Department of Emergency, First Affiliated Hospital of Jinan University, West Huangpu Avenue 613, Tianhe District, Guangzhou, Guangdong Province 510630, China.
Department of Emergency, First Affiliated Hospital of Jinan University, West Huangpu Avenue 613, Tianhe District, Guangzhou, Guangdong Province 510630, China.
Int J Cardiol. 2024 Jul 15;407:131973. doi: 10.1016/j.ijcard.2024.131973. Epub 2024 Mar 18.
This study purposed to design and establish a nomogram to predict the risk of having heart failure with preserved ejection fraction.
The clinical data of 1031 patients diagnosed with heart failure (HF) in the First Affiliated Hospital of Jinan University from January 2018 to December 2022 were retrospectively analyzed, among which 618 patients were diagnosed with heart failure with preserved ejection fraction (HFpEF). Patients were randomly divided into a training set (70%, n = 722) and a validation set (30%, n = 309). The prediction model of HFpEF was established by using clinical characteristic data parameters, and the risk of having HFpEF was predicted by using a nomogram. Single-factor analysis was used to select independent risk factors (P < 0.05), and then binary logistic regression was used to screen predictive variables (P < 0.05). The discrimination ability of the model was evaluated by the ROC curve and calculating the area under the curve (AUC). In addition, the predictive ability of the established nomogram was evaluated using calibration curves and the Hosmer-Lemeshow goodness of fit test (HL test), and the clinical net benefit was evaluated using decision curve analysis (DCA).

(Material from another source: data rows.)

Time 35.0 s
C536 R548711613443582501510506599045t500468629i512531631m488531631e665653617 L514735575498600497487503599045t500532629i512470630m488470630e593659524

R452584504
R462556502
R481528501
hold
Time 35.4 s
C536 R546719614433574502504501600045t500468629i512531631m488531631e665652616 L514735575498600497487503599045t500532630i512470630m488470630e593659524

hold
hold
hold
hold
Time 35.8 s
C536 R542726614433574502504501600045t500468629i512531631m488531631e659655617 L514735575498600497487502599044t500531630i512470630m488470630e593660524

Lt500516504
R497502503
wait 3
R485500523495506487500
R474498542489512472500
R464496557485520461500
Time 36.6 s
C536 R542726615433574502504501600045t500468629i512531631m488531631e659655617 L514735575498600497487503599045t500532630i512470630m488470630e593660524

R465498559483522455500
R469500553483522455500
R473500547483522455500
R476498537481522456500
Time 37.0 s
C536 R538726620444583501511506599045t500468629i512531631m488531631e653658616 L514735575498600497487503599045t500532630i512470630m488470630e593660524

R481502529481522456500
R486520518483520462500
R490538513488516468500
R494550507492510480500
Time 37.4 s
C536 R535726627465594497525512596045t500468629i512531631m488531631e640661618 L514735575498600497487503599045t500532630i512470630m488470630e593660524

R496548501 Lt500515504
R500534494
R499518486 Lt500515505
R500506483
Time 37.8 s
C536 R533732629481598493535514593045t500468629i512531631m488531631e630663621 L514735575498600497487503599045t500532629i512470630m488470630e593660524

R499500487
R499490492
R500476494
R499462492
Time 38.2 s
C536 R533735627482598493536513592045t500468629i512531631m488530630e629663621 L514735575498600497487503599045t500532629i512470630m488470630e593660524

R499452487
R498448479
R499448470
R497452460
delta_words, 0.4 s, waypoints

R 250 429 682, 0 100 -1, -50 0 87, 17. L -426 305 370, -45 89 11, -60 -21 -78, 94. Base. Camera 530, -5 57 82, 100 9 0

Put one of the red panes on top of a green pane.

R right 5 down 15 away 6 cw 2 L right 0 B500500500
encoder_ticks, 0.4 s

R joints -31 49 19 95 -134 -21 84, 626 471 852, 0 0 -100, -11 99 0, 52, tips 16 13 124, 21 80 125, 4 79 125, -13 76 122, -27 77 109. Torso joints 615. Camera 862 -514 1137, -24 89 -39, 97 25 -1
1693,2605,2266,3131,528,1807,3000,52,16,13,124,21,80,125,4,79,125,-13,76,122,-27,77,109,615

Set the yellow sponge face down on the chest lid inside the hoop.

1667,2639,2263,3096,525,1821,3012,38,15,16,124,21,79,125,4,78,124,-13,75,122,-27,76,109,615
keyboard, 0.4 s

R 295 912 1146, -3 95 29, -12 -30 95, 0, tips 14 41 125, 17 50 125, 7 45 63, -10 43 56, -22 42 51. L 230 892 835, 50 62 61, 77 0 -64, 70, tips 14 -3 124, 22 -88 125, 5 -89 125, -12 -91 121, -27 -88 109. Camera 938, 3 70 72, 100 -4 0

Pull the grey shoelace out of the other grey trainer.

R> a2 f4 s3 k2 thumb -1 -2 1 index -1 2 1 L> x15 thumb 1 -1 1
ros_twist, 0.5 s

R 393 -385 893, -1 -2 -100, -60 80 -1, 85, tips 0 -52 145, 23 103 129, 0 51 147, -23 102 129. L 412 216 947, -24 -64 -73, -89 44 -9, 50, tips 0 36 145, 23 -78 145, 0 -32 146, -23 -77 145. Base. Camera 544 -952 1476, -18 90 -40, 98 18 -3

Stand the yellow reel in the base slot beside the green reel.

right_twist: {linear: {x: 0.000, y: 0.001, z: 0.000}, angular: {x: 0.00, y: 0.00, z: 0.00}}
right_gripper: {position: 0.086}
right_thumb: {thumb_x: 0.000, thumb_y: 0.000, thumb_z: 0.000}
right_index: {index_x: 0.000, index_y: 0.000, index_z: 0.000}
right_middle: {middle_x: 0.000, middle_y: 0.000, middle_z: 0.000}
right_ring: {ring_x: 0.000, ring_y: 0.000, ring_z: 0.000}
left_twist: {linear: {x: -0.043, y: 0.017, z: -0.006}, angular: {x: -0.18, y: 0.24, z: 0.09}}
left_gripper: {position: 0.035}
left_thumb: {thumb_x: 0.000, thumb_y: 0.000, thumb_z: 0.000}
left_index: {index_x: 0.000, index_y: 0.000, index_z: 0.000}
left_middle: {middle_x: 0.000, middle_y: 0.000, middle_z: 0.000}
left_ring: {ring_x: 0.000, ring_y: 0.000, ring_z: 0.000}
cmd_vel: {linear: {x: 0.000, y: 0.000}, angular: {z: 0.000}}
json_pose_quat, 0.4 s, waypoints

The results of binary logistic regression analysis showed that age, gender, hypertension, coronary heart disease, glycosylated hemoglobin, serum creatinine, E/e' septal, relative wall thickness (RWT), left ventricular mass index (LVMI) and pulmonary hypertension (PH) were independent influencing factors for the risk of having HFpEF (P < 0.05). Based on the results of logistic regression analysis, a nomogram was established and calibration curves were made. The prediction model showed that the AUC of the training dataset was 0.876 (95%CI, 0.851-0.902), and 0.837 (95%CI, 0.791-0.883) in the validation set. According to the calibration curves and HL test, the nomogram shows good calibration, and DCA shows that our model is clinically useful.
A nomogram prediction model was constructed to predict the patient's risk of having HFpEF. This prediction model indicated that the combination of creatinine, E/e', RWT, LVMI and PH may be valuable in the diagnosis of HFpEF.
本研究旨在设计并建立一个预测射血分数保留的心力衰竭风险的列线图。
回顾性分析 2018 年 1 月至 2022 年 12 月在济南大学第一附属医院诊断为心力衰竭的 1031 例患者的临床资料,其中 618 例诊断为射血分数保留的心力衰竭(HFpEF)。患者被随机分为训练集(70%,n=722)和验证集(30%,n=309)。使用临床特征数据参数建立 HFpEF 的预测模型,并使用列线图预测 HFpEF 的风险。单因素分析用于选择独立的危险因素(P<0.05),然后使用二项逻辑回归筛选预测变量(P<0.05)。通过 ROC 曲线和计算曲线下面积(AUC)评估模型的区分能力。此外,使用校准曲线和 Hosmer-Lemeshow 拟合优度检验(HL 检验)评估建立的列线图的预测能力,并使用决策曲线分析(DCA)评估临床净效益。
二项逻辑回归分析结果表明,年龄、性别、高血压、冠心病、糖化血红蛋白、血肌酐、E/e'室间隔、相对壁厚度(RWT)、左心室质量指数(LVMI)和肺动脉高压(PH)是 HFpEF 风险的独立影响因素(P<0.05)。基于逻辑回归分析的结果,建立了一个列线图并制作了校准曲线。预测模型显示,训练数据集的 AUC 为 0.876(95%CI,0.851-0.902),验证集的 AUC 为 0.837(95%CI,0.791-0.883)。根据校准曲线和 HL 检验,列线图显示良好的校准,DCA 显示我们的模型具有临床意义。
构建了一个预测射血分数保留的心力衰竭患者风险的列线图预测模型。该预测模型表明,肌酐、E/e'、RWT、LVMI 和 PH 的组合可能对 HFpEF 的诊断有价值。